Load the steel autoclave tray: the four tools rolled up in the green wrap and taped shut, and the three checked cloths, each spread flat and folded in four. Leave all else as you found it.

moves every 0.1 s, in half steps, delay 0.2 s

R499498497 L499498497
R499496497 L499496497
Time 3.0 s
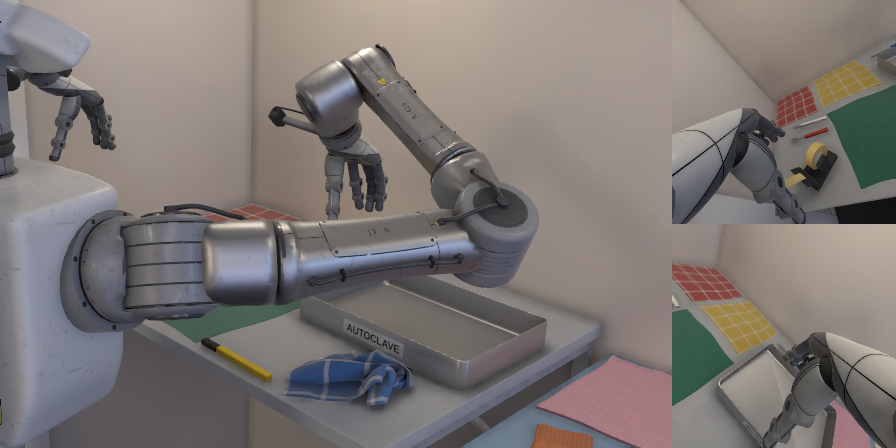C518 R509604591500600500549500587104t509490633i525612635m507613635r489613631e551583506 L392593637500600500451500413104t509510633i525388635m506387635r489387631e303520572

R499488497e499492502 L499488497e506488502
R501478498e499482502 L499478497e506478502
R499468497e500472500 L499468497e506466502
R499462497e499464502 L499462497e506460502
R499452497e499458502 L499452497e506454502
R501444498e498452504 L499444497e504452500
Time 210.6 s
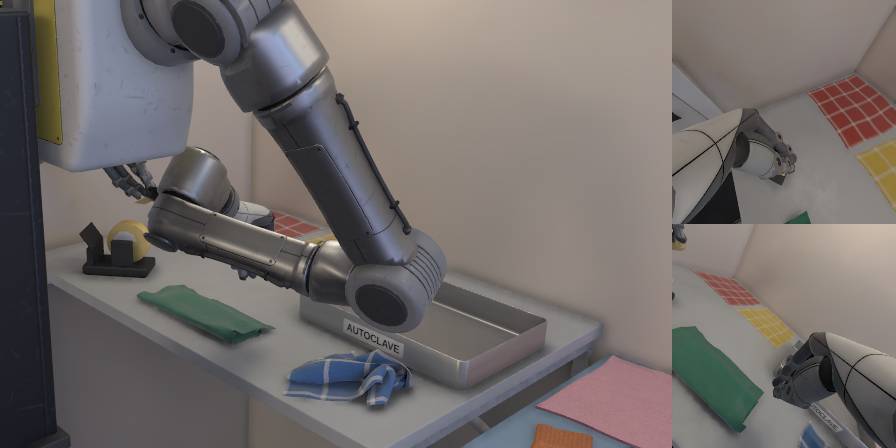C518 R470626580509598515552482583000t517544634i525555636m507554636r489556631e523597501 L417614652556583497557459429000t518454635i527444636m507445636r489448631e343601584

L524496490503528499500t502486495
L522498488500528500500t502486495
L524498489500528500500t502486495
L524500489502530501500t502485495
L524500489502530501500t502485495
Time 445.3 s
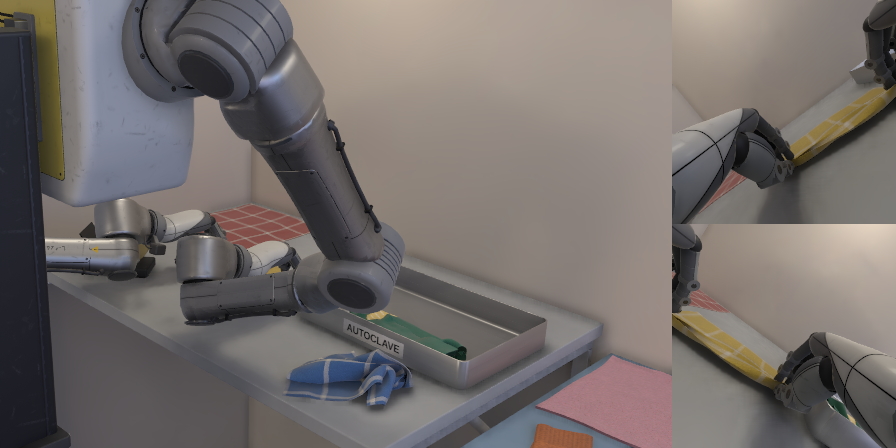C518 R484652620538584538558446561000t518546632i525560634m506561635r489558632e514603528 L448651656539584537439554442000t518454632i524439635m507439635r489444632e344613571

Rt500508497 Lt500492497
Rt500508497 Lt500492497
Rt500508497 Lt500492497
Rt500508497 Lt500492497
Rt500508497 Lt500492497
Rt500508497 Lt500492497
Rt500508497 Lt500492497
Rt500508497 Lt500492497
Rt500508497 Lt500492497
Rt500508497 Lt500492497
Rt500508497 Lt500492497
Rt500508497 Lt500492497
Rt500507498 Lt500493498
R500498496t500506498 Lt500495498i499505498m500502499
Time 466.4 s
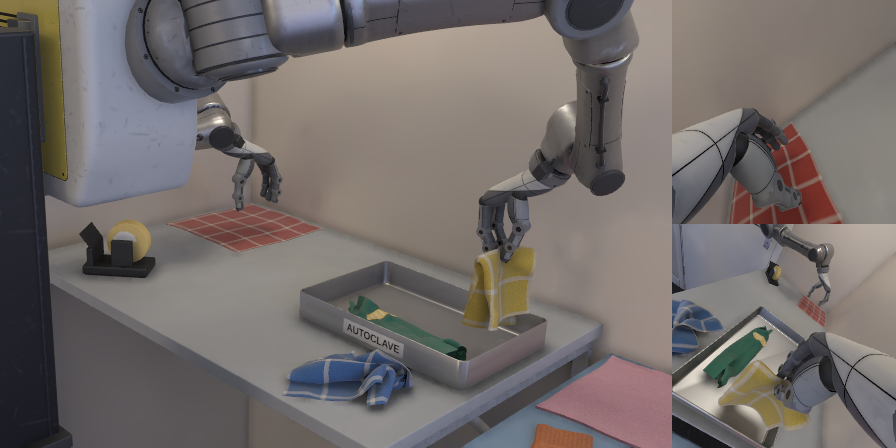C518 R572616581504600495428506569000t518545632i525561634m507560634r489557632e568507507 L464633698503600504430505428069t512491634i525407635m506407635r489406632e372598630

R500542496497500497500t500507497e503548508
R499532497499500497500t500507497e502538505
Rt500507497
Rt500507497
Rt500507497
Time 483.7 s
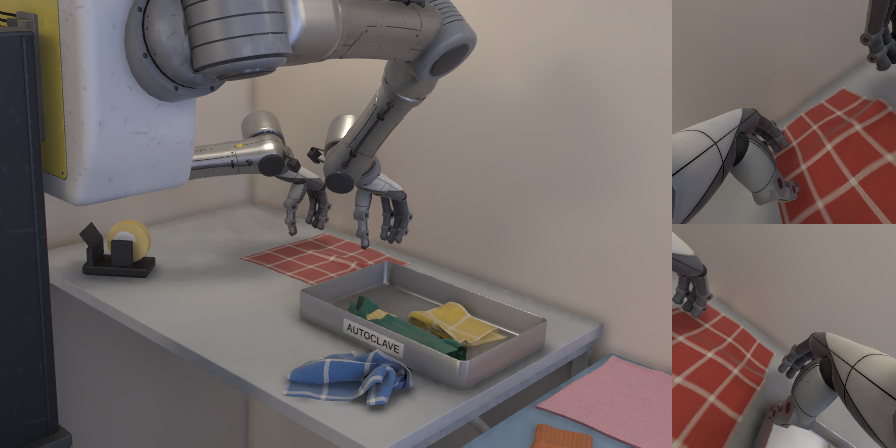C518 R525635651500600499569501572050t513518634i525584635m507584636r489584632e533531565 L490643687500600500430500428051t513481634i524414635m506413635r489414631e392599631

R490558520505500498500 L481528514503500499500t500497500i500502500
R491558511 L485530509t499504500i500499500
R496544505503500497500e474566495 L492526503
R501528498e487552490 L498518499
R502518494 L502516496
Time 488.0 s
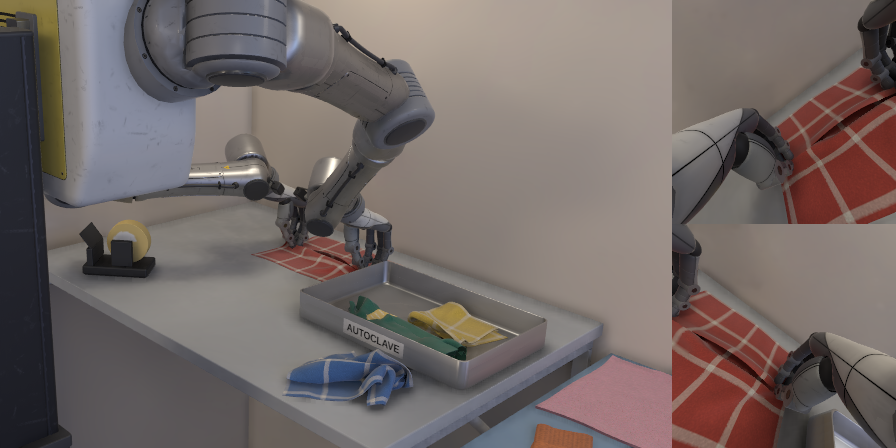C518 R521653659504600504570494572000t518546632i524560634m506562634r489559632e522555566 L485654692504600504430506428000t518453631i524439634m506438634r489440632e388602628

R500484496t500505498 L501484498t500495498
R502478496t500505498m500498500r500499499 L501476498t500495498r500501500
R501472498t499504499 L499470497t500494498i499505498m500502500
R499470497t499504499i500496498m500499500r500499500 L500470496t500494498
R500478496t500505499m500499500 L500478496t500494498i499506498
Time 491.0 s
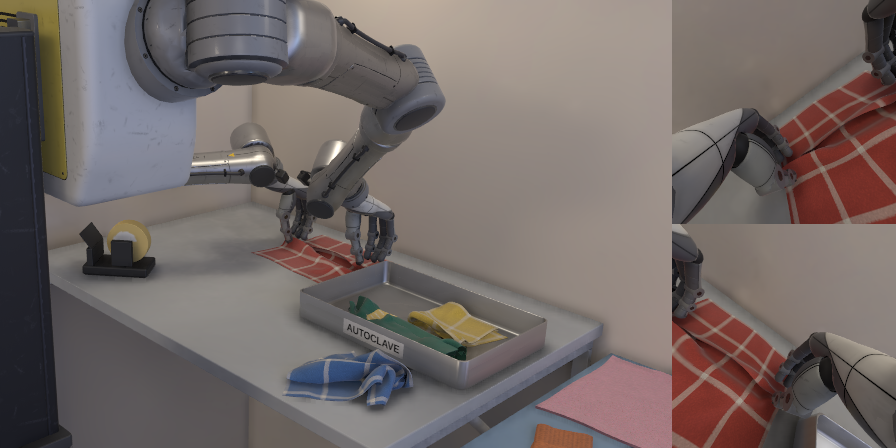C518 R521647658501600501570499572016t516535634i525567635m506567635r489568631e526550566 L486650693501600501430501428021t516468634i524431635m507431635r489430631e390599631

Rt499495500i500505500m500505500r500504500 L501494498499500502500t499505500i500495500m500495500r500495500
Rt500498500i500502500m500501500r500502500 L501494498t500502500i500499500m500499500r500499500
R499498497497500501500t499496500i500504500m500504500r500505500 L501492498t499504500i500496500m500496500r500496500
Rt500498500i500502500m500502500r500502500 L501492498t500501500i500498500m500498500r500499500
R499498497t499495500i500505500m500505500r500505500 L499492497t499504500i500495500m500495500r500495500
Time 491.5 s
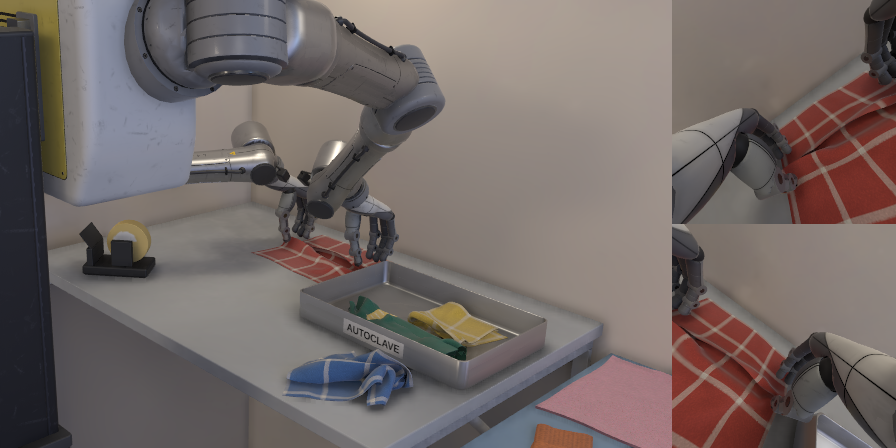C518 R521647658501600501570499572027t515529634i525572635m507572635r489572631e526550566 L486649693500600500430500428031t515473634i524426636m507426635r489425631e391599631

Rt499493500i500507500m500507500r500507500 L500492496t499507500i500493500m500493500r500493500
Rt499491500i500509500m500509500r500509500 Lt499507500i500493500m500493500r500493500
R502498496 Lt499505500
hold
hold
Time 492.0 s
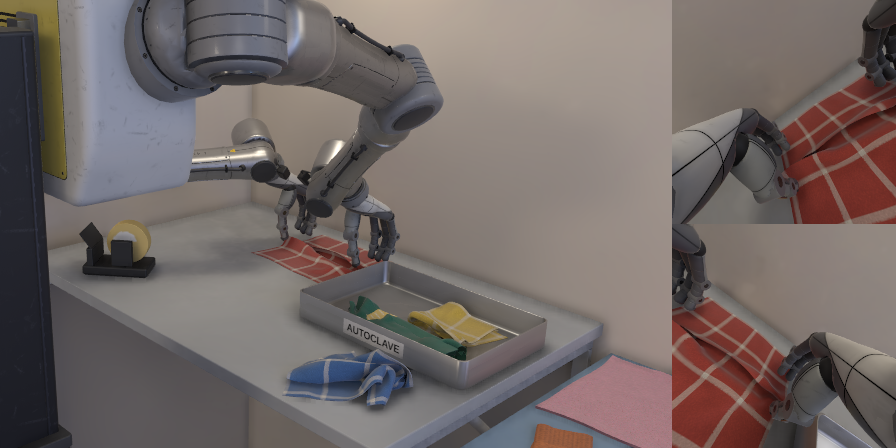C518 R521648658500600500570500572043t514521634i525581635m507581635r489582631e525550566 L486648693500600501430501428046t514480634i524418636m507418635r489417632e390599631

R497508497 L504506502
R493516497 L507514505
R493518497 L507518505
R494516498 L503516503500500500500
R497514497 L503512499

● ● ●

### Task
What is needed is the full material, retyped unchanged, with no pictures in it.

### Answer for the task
Load the steel autoclave tray: the four tools rolled up in the green wrap and taped shut, and the three checked cloths, each spread flat and folded in four. Leave all else as you found it.

moves every 0.1 s, in half steps, delay 0.2 s

R499498497 L499498497
R499496497 L499496497
Time 3.0 s
C518 R509604591500600500549500587104t509490633i525612635m507613635r489613631e551583506 L392593637500600500451500413104t509510633i525388635m506387635r489387631e303520572

R499488497e499492502 L499488497e506488502
R501478498e499482502 L499478497e506478502
R499468497e500472500 L499468497e506466502
R499462497e499464502 L499462497e506460502
R499452497e499458502 L499452497e506454502
R501444498e498452504 L499444497e504452500
Time 210.6 s
C518 R470626580509598515552482583000t517544634i525555636m507554636r489556631e523597501 L417614652556583497557459429000t518454635i527444636m507445636r489448631e343601584

L524496490503528499500t502486495
L522498488500528500500t502486495
L524498489500528500500t502486495
L524500489502530501500t502485495
L524500489502530501500t502485495
Time 445.3 s
C518 R484652620538584538558446561000t518546632i525560634m506561635r489558632e514603528 L448651656539584537439554442000t518454632i524439635m507439635r489444632e344613571

Rt500508497 Lt500492497
Rt500508497 Lt500492497
Rt500508497 Lt500492497
Rt500508497 Lt500492497
Rt500508497 Lt500492497
Rt500508497 Lt500492497
Rt500508497 Lt500492497
Rt500508497 Lt500492497
Rt500508497 Lt500492497
Rt500508497 Lt500492497
Rt500508497 Lt500492497
Rt500508497 Lt500492497
Rt500507498 Lt500493498
R500498496t500506498 Lt500495498i499505498m500502499
Time 466.4 s
C518 R572616581504600495428506569000t518545632i525561634m507560634r489557632e568507507 L464633698503600504430505428069t512491634i525407635m506407635r489406632e372598630

R500542496497500497500t500507497e503548508
R499532497499500497500t500507497e502538505
Rt500507497
Rt500507497
Rt500507497
Time 483.7 s
C518 R525635651500600499569501572050t513518634i525584635m507584636r489584632e533531565 L490643687500600500430500428051t513481634i524414635m506413635r489414631e392599631

R490558520505500498500 L481528514503500499500t500497500i500502500
R491558511 L485530509t499504500i500499500
R496544505503500497500e474566495 L492526503
R501528498e487552490 L498518499
R502518494 L502516496
Time 488.0 s
C518 R521653659504600504570494572000t518546632i524560634m506562634r489559632e522555566 L485654692504600504430506428000t518453631i524439634m506438634r489440632e388602628

R500484496t500505498 L501484498t500495498
R502478496t500505498m500498500r500499499 L501476498t500495498r500501500
R501472498t499504499 L499470497t500494498i499505498m500502500
R499470497t499504499i500496498m500499500r500499500 L500470496t500494498
R500478496t500505499m500499500 L500478496t500494498i499506498
Time 491.0 s
C518 R521647658501600501570499572016t516535634i525567635m506567635r489568631e526550566 L486650693501600501430501428021t516468634i524431635m507431635r489430631e390599631

Rt499495500i500505500m500505500r500504500 L501494498499500502500t499505500i500495500m500495500r500495500
Rt500498500i500502500m500501500r500502500 L501494498t500502500i500499500m500499500r500499500
R499498497497500501500t499496500i500504500m500504500r500505500 L501492498t499504500i500496500m500496500r500496500
Rt500498500i500502500m500502500r500502500 L501492498t500501500i500498500m500498500r500499500
R499498497t499495500i500505500m500505500r500505500 L499492497t499504500i500495500m500495500r500495500
Time 491.5 s
C518 R521647658501600501570499572027t515529634i525572635m507572635r489572631e526550566 L486649693500600500430500428031t515473634i524426636m507426635r489425631e391599631

Rt499493500i500507500m500507500r500507500 L500492496t499507500i500493500m500493500r500493500
Rt499491500i500509500m500509500r500509500 Lt499507500i500493500m500493500r500493500
R502498496 Lt499505500
hold
hold
Time 492.0 s
C518 R521648658500600500570500572043t514521634i525581635m507581635r489582631e525550566 L486648693500600501430501428046t514480634i524418636m507418635r489417632e390599631

R497508497 L504506502
R493516497 L507514505
R493518497 L507518505
R494516498 L503516503500500500500
R497514497 L503512499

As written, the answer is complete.